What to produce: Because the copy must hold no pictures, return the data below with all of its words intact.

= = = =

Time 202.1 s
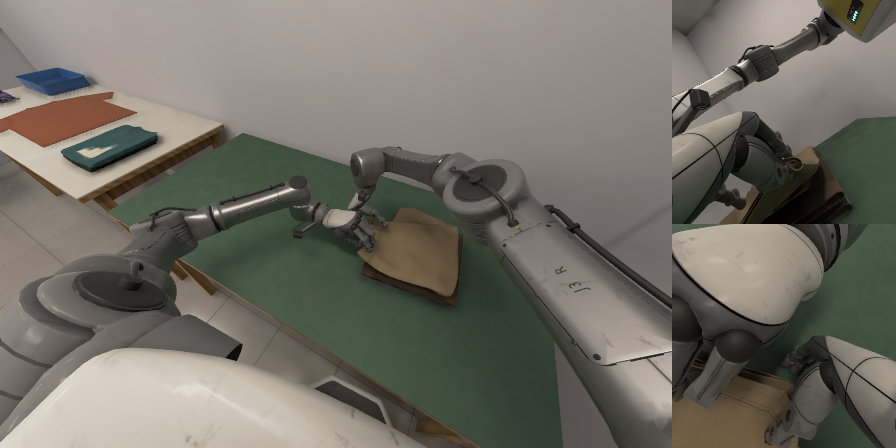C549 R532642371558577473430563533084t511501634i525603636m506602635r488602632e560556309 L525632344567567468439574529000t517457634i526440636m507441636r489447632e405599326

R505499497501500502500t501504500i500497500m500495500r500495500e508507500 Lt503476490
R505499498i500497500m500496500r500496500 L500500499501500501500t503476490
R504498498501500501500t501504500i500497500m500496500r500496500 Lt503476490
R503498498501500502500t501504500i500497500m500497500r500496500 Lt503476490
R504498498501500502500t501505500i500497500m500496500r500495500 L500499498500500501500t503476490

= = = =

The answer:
Time 202.1 s
C549 R532642371558577473430563533084t511501634i525603636m506602635r488602632e560556309 L525632344567567468439574529000t517457634i526440636m507441636r489447632e405599326

R505499497501500502500t501504500i500497500m500495500r500495500e508507500 Lt503476490
R505499498i500497500m500496500r500496500 L500500499501500501500t503476490
R504498498501500501500t501504500i500497500m500496500r500496500 Lt503476490
R503498498501500502500t501504500i500497500m500497500r500496500 Lt503476490
R504498498501500502500t501505500i500497500m500496500r500495500 L500499498500500501500t503476490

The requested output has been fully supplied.